Meltzoff A N
Department of Psychology, University of Washington, Seattle 98195.
Ann N Y Acad Sci. 1990;608:1-31; discussion 31-7. doi: 10.1111/j.1749-6632.1990.tb48889.x.
This chapter began with a query about whether there was any content to an enterprise called "developmental cognitive science," and if so, whether the findings could inform work in adult cognition and neuropsychology. Both questions can now be answered in the affirmative.
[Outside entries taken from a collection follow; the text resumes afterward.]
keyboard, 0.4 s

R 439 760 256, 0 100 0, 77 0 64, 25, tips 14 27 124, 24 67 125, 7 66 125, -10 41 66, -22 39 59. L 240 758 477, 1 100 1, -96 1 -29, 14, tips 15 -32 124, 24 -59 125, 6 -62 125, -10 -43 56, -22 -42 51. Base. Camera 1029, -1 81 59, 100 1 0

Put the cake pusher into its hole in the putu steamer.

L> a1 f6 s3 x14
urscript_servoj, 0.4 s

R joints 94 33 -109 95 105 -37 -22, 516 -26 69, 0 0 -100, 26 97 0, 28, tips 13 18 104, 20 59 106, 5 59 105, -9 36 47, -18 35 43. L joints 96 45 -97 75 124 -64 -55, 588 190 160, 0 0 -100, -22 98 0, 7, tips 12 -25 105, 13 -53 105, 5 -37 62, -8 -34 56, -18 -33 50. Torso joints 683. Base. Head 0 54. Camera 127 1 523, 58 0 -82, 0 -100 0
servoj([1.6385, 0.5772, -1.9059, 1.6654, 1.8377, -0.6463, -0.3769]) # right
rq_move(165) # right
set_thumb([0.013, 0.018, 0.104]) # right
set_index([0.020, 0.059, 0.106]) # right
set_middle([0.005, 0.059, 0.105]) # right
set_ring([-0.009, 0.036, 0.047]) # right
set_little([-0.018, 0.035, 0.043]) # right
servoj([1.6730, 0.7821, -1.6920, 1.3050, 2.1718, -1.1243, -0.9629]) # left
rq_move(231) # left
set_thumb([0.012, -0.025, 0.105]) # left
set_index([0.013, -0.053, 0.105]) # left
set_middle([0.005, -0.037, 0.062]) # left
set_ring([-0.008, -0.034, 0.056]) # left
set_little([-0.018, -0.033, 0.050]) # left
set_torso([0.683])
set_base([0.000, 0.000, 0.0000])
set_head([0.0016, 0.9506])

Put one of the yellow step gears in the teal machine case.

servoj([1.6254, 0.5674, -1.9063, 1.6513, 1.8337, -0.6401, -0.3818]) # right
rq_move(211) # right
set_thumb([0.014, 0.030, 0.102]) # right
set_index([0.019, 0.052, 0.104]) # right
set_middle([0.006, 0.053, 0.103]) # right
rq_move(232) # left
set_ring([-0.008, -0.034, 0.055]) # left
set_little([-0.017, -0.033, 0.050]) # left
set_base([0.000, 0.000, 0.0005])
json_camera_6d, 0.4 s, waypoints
Evidence has been marshaled from infant studies concerning five topics of enduring interest in the cognitive and neuro-sciences: cross-modal integration, imitation, the coordination of perception and action, memory, and representation. The data show that young human infants can detect equivalences between information picked up by different sensory modalities. This was demonstrated both in tactual-visual perception of objects and auditory-visual perception of speech. Results also show that perception and production are intertwined literally from the earliest phases of infancy, with 4-month-olds demonstrating vocal imitation and newborns reproducing elementary gestures they saw an adult perform. There seems to be a transparency between the perceptual and motor systems, and it is conceivable that they may draw on the same internal code. Infants' proclivity to imitate was used to investigate early memory. It was found that young infants were not constrained to immediate mimicry, but could imitate after significant delays. The findings support the inference that infants, perhaps as early as birth, have a functioning memory system that cannot be reduced to "habit formation" or an exclusively "procedural memory." It was proposed instead that there is a kernel of some higher level memory system right from the earliest phases of human infancy. This does not imply that there is no development in the representational world of infants. Data were reviewed suggesting that there is a watershed transformation in childhood cognition at about 18 months of age. However, this is not a change from a stage in which there was a purely sensorimotor or habit-based system. Rather the development was characterized as a shift from using empirical or experience-based representations to using hypothetical representations, which concern possible realities. This developmental shift allows children to project into the future "what must be" and deduce from the past "what must have been," in advance of, and sometimes in the absence of, strictly perceptual evidence. This capacity provides the underpinnings for the conduct of science itself. Its origins are to be found in infancy.
名为“发展认知科学”的学科是否有实质内容?如果有,其研究结果能否为成人认知和神经心理学领域的工作提供参考?现在,这两个问题的答案都是肯定的。从婴儿研究中整理出的证据涉及认知科学和神经科学长期关注的五个主题:跨模态整合、模仿、感知与行动的协调、记忆和表征。数据表明,人类幼儿能够察觉到通过不同感官模态获取的信息之间的等效性。这在物体的触觉 - 视觉感知以及语音的听觉 - 视觉感知中都得到了证明。研究结果还表明,从婴儿期的最早阶段起,感知和行为就紧密相连,4个月大的婴儿就能进行声音模仿,新生儿也能重现他们看到成人做出的基本手势。感知系统和运动系统之间似乎存在一种透明度,并且可以想象它们可能使用相同的内部代码。婴儿的模仿倾向被用于研究早期记忆。研究发现,幼儿并不局限于即时模仿,而是能够在显著延迟后进行模仿。这些发现支持了这样的推断:婴儿可能早在出生时就拥有一个运作的记忆系统,该系统不能简单归结为“习惯形成”或单纯的“程序性记忆”。相反,有人提出,从人类婴儿期的最早阶段起就存在某种更高层次记忆系统的核心。这并不意味着婴儿的表征世界没有发展。回顾的数据表明,在大约18个月大时,儿童认知会发生一个分水岭式的转变。然而,这并非是从一个纯粹基于感觉运动或习惯的系统阶段转变而来。相反,这种发展的特点是从使用基于经验或体验的表征转变为使用涉及可能现实的假设性表征。这种发展转变使儿童能够在没有严格感知证据的情况下,甚至有时在没有感知证据的情况下,提前推测未来“必然是什么”,并从过去推断“必然已经是什么”。这种能力为科学本身的开展提供了基础。其根源可以追溯到婴儿期。